The political battle has also spread through intellectuals like Arturo Pérez-Reverte or Mario Vargas Llosa, who following the path of Francisco de Quevedo have become maximum exponents of the anticatalanismo; A position well known for the construction of Spanish national discourse and even has situations as surreal as the text of the vice-secretary for political coordination of the PP in Andalusia, Toni Martín Iglesias, whose name became viral in social networks after a visit to Catalonia and Commented the following:
I leave Catalonia without having achieved it, I confess. No matter how much I have looked for it, I have had no luck [...]. I came looking for that (we all have a friend that has happened to him) that you say good morning and he answers in Catalan, and you say "sorry, I do not understand" and he continues to speak in Catalan. But I have not found it [...]. I was also looking for someone who does not look at you or does it with a face of disgust (we all have a friend that has happened) when you see that you are from another part of Spain. But hey, no trace [...]. I left with my Girona family after six days without having found more than friendly people (very friendly), and nice (very nice) [...] we have received more smiles and education than in a long time.

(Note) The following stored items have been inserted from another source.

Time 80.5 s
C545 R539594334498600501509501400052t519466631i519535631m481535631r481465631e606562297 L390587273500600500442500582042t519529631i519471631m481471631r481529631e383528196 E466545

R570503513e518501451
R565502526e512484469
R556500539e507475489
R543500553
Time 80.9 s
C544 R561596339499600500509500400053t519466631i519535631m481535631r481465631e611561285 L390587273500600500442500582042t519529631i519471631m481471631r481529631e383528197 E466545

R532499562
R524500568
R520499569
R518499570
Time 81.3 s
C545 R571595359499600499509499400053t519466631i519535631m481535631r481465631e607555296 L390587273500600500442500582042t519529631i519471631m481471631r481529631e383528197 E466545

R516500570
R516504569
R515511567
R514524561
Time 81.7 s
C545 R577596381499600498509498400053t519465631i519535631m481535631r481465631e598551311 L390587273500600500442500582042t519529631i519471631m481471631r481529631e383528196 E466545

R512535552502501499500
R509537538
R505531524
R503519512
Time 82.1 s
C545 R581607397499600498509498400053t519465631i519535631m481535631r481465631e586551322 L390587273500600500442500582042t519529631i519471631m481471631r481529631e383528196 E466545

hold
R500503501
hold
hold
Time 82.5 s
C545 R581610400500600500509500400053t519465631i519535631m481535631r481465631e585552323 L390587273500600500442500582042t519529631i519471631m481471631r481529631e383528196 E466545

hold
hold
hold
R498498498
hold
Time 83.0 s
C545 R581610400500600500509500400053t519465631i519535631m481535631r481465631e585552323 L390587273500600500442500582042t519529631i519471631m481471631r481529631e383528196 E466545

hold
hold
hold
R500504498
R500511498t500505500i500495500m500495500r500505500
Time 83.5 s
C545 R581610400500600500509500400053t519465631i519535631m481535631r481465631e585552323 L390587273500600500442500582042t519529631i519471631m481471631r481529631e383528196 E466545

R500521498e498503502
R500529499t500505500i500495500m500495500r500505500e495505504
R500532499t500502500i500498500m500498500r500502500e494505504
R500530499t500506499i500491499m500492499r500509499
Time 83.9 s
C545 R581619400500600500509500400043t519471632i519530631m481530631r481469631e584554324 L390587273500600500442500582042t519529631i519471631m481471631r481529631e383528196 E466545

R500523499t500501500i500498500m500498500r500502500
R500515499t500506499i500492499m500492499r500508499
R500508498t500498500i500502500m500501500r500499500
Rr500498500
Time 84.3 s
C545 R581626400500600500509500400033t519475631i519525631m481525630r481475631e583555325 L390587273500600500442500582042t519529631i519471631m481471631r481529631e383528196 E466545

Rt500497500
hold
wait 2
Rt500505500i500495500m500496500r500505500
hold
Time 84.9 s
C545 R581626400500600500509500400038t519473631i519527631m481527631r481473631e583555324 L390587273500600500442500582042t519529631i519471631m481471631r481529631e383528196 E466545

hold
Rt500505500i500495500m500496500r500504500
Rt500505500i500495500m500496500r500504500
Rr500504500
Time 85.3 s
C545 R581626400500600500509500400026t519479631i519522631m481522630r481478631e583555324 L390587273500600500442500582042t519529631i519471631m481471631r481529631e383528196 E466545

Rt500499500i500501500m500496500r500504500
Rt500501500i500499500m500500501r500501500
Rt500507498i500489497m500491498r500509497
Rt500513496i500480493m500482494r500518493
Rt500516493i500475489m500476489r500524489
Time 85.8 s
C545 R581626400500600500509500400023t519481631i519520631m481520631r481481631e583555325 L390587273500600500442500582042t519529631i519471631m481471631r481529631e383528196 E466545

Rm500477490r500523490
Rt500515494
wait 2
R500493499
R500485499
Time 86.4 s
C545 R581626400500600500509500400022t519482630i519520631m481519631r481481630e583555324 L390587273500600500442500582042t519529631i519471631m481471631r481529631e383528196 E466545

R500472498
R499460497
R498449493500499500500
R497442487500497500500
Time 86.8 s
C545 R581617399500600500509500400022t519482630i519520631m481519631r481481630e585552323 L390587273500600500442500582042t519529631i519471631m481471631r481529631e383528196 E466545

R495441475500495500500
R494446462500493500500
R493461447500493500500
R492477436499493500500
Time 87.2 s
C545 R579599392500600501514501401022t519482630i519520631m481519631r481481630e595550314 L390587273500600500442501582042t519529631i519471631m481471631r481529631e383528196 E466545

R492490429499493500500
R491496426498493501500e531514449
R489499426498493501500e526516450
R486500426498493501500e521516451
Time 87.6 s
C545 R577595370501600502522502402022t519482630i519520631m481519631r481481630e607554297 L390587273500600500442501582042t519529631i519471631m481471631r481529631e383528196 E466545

Done that coincides with an admirer of Catalunya, as Azorín was, who in the newspaper El Progreso in 1898 wrote:
Every time I admire more Catalonia. The stature of a people, of an age, by its eminent men, by the number of its geniuses in the sciences, in the arts, in the letters is not measured; Is measured by mass, by the people, by the class that works and produces. The Catalan land is admirable for that [...]. Catalonia, true, is a separate people; Nothing has in common with other Spanish regions, nor history, nor language, nor literature, nor customs. It is an independent, morally independent nation.3
As Catalan does not cease to worry about the situation that my land of birth lives, and although there have been no outbreaks of violence, which many would wish to be able to intervene beyond the dialectical attacks, it is logical to think that if the aspiration for independence Will not be without conflicts given the existing disagreements, although the preferable thing would be that the confrontations only occurred in the political scope. The latter would show the civility of this public process that, without being certain yet, has been exhibited through exemplary behavior in the massive demonstrations of September 11 of recent years.
What happens in Catalonia will also be, without a doubt, a new indication of how the old Europe is constantly rebuilt through the unification or fragmentation of its territories. A history repeated for centuries and, therefore, should not frighten believers in the unification of territories as the only solution for the survival of modern States. In fact, the last decades have shown this in the continent.